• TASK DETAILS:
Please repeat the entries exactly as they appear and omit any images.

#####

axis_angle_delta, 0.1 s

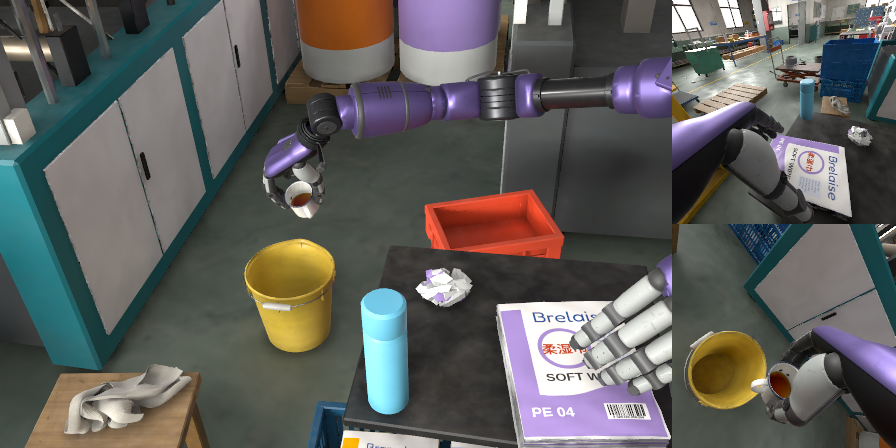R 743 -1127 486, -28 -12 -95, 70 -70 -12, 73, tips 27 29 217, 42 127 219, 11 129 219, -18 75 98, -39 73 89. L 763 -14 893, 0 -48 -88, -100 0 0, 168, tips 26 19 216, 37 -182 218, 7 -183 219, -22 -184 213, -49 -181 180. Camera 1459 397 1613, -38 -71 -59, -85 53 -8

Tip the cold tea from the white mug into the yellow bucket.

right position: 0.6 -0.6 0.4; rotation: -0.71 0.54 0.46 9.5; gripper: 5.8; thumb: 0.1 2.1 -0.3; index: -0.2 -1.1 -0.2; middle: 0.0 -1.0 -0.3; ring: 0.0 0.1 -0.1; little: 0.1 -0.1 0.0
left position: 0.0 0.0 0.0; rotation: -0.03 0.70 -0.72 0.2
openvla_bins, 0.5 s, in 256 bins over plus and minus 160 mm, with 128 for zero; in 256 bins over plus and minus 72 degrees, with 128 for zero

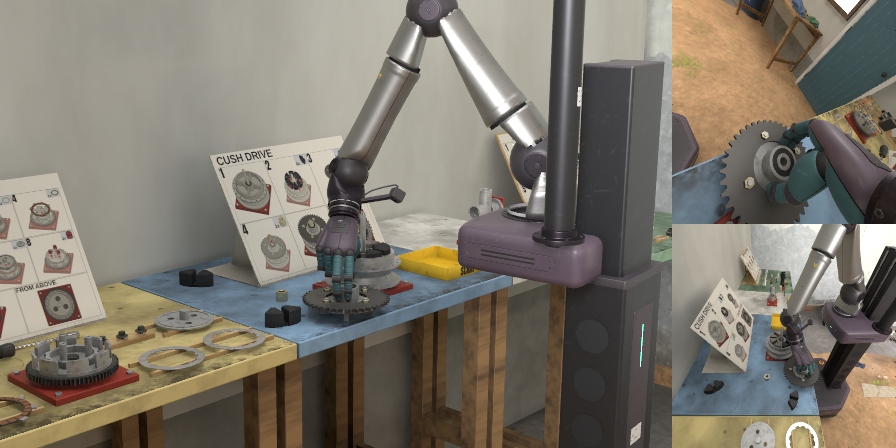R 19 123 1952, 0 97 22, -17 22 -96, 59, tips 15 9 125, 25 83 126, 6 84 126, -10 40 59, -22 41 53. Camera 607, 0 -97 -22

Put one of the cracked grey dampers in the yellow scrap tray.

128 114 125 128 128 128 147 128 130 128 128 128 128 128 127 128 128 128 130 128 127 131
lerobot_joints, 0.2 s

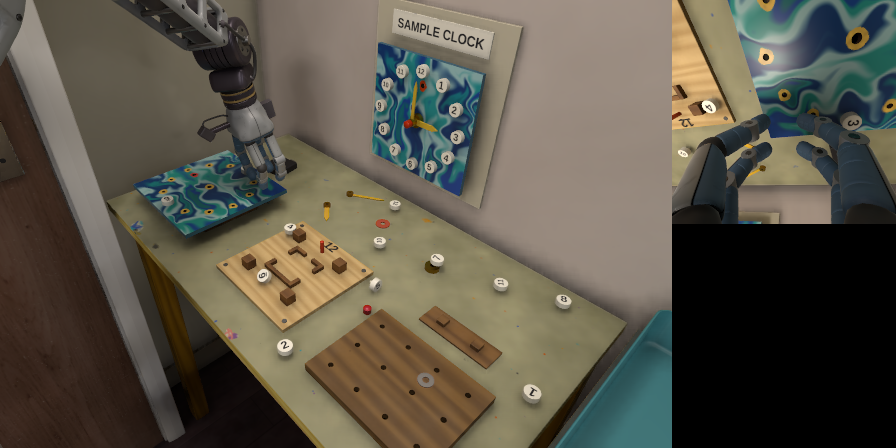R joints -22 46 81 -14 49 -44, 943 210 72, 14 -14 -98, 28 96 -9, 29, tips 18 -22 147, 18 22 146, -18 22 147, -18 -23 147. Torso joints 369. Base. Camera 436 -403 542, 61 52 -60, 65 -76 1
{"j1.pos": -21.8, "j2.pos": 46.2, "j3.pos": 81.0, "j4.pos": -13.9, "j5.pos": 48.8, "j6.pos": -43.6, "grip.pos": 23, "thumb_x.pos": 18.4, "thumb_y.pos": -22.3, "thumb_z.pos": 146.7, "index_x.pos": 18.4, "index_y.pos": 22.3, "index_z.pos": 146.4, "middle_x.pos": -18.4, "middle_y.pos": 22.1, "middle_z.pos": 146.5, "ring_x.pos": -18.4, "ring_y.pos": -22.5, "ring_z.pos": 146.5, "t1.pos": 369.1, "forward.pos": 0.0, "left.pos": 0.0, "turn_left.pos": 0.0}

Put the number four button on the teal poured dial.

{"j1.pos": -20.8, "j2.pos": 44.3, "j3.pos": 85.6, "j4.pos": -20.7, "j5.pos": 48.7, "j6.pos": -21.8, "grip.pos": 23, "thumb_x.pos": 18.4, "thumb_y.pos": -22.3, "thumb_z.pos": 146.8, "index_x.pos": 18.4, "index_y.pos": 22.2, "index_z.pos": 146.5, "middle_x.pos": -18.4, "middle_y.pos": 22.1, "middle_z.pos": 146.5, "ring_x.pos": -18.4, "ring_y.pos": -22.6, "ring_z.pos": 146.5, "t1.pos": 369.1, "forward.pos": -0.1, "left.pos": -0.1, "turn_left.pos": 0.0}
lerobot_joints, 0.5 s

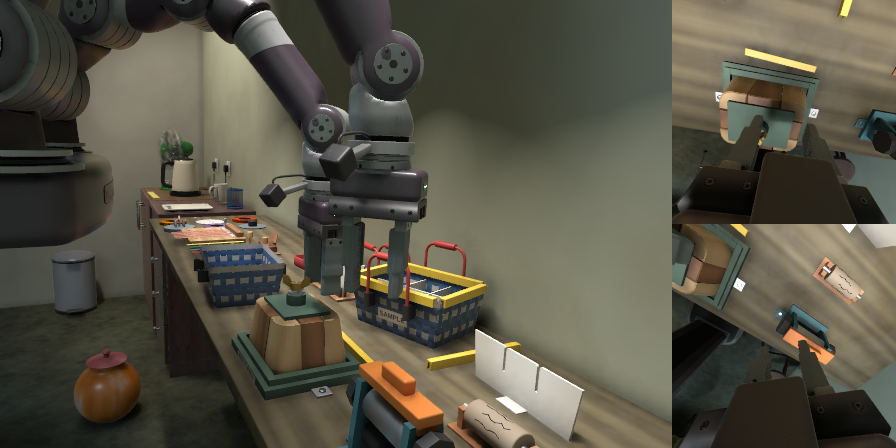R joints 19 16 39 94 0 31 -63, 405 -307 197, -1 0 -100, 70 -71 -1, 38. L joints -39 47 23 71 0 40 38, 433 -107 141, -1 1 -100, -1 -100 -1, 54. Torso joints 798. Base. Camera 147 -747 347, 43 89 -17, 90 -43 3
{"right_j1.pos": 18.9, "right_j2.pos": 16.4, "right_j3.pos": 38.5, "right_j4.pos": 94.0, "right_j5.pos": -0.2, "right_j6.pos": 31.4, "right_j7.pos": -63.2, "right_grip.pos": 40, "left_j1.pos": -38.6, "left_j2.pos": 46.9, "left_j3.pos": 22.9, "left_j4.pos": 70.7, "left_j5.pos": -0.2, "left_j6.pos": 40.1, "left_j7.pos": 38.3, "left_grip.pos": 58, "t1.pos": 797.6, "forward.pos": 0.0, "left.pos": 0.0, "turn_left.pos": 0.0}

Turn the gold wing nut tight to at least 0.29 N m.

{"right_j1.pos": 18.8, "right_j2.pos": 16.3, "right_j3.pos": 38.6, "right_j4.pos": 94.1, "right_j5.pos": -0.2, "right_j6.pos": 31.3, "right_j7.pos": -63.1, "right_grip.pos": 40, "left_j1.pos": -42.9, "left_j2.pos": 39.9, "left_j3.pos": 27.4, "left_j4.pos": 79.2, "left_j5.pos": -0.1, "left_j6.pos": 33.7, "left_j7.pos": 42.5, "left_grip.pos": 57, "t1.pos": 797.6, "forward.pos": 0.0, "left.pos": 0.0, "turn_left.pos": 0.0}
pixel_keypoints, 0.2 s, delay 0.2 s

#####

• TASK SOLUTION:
axis_angle_delta, 0.1 s

R 743 -1127 486, -28 -12 -95, 70 -70 -12, 73, tips 27 29 217, 42 127 219, 11 129 219, -18 75 98, -39 73 89. L 763 -14 893, 0 -48 -88, -100 0 0, 168, tips 26 19 216, 37 -182 218, 7 -183 219, -22 -184 213, -49 -181 180. Camera 1459 397 1613, -38 -71 -59, -85 53 -8

Tip the cold tea from the white mug into the yellow bucket.

right position: 0.6 -0.6 0.4; rotation: -0.71 0.54 0.46 9.5; gripper: 5.8; thumb: 0.1 2.1 -0.3; index: -0.2 -1.1 -0.2; middle: 0.0 -1.0 -0.3; ring: 0.0 0.1 -0.1; little: 0.1 -0.1 0.0
left position: 0.0 0.0 0.0; rotation: -0.03 0.70 -0.72 0.2
openvla_bins, 0.5 s, in 256 bins over plus and minus 160 mm, with 128 for zero; in 256 bins over plus and minus 72 degrees, with 128 for zero

R 19 123 1952, 0 97 22, -17 22 -96, 59, tips 15 9 125, 25 83 126, 6 84 126, -10 40 59, -22 41 53. Camera 607, 0 -97 -22

Put one of the cracked grey dampers in the yellow scrap tray.

128 114 125 128 128 128 147 128 130 128 128 128 128 128 127 128 128 128 130 128 127 131
lerobot_joints, 0.2 s

R joints -22 46 81 -14 49 -44, 943 210 72, 14 -14 -98, 28 96 -9, 29, tips 18 -22 147, 18 22 146, -18 22 147, -18 -23 147. Torso joints 369. Base. Camera 436 -403 542, 61 52 -60, 65 -76 1
{"j1.pos": -21.8, "j2.pos": 46.2, "j3.pos": 81.0, "j4.pos": -13.9, "j5.pos": 48.8, "j6.pos": -43.6, "grip.pos": 23, "thumb_x.pos": 18.4, "thumb_y.pos": -22.3, "thumb_z.pos": 146.7, "index_x.pos": 18.4, "index_y.pos": 22.3, "index_z.pos": 146.4, "middle_x.pos": -18.4, "middle_y.pos": 22.1, "middle_z.pos": 146.5, "ring_x.pos": -18.4, "ring_y.pos": -22.5, "ring_z.pos": 146.5, "t1.pos": 369.1, "forward.pos": 0.0, "left.pos": 0.0, "turn_left.pos": 0.0}

Put the number four button on the teal poured dial.

{"j1.pos": -20.8, "j2.pos": 44.3, "j3.pos": 85.6, "j4.pos": -20.7, "j5.pos": 48.7, "j6.pos": -21.8, "grip.pos": 23, "thumb_x.pos": 18.4, "thumb_y.pos": -22.3, "thumb_z.pos": 146.8, "index_x.pos": 18.4, "index_y.pos": 22.2, "index_z.pos": 146.5, "middle_x.pos": -18.4, "middle_y.pos": 22.1, "middle_z.pos": 146.5, "ring_x.pos": -18.4, "ring_y.pos": -22.6, "ring_z.pos": 146.5, "t1.pos": 369.1, "forward.pos": -0.1, "left.pos": -0.1, "turn_left.pos": 0.0}
lerobot_joints, 0.5 s

R joints 19 16 39 94 0 31 -63, 405 -307 197, -1 0 -100, 70 -71 -1, 38. L joints -39 47 23 71 0 40 38, 433 -107 141, -1 1 -100, -1 -100 -1, 54. Torso joints 798. Base. Camera 147 -747 347, 43 89 -17, 90 -43 3
{"right_j1.pos": 18.9, "right_j2.pos": 16.4, "right_j3.pos": 38.5, "right_j4.pos": 94.0, "right_j5.pos": -0.2, "right_j6.pos": 31.4, "right_j7.pos": -63.2, "right_grip.pos": 40, "left_j1.pos": -38.6, "left_j2.pos": 46.9, "left_j3.pos": 22.9, "left_j4.pos": 70.7, "left_j5.pos": -0.2, "left_j6.pos": 40.1, "left_j7.pos": 38.3, "left_grip.pos": 58, "t1.pos": 797.6, "forward.pos": 0.0, "left.pos": 0.0, "turn_left.pos": 0.0}

Turn the gold wing nut tight to at least 0.29 N m.

{"right_j1.pos": 18.8, "right_j2.pos": 16.3, "right_j3.pos": 38.6, "right_j4.pos": 94.1, "right_j5.pos": -0.2, "right_j6.pos": 31.3, "right_j7.pos": -63.1, "right_grip.pos": 40, "left_j1.pos": -42.9, "left_j2.pos": 39.9, "left_j3.pos": 27.4, "left_j4.pos": 79.2, "left_j5.pos": -0.1, "left_j6.pos": 33.7, "left_j7.pos": 42.5, "left_grip.pos": 57, "t1.pos": 797.6, "forward.pos": 0.0, "left.pos": 0.0, "turn_left.pos": 0.0}
pixel_keypoints, 0.2 s, delay 0.2 s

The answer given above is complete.